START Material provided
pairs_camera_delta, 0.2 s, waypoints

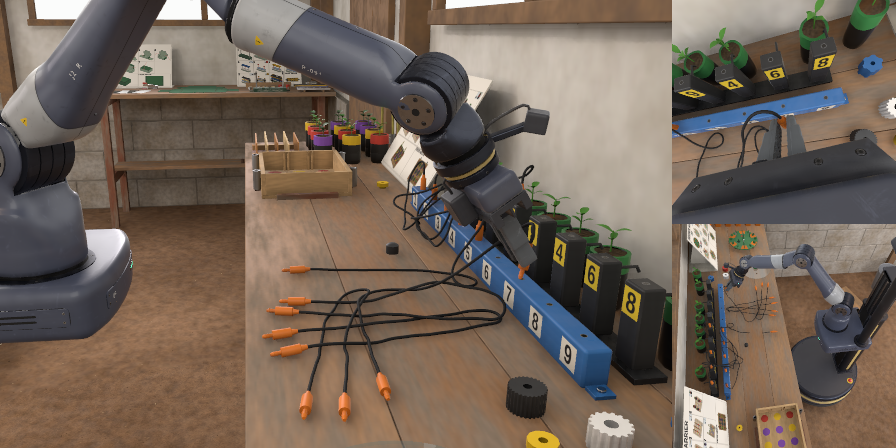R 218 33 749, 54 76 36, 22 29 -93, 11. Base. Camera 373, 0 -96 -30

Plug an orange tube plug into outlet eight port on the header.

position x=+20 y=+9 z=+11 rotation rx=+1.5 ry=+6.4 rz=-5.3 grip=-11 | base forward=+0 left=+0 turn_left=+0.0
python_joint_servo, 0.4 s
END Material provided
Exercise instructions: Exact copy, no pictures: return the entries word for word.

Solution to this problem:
pairs_camera_delta, 0.2 s, waypoints

R 218 33 749, 54 76 36, 22 29 -93, 11. Base. Camera 373, 0 -96 -30

Plug an orange tube plug into outlet eight port on the header.

position x=+20 y=+9 z=+11 rotation rx=+1.5 ry=+6.4 rz=-5.3 grip=-11 | base forward=+0 left=+0 turn_left=+0.0
python_joint_servo, 0.4 s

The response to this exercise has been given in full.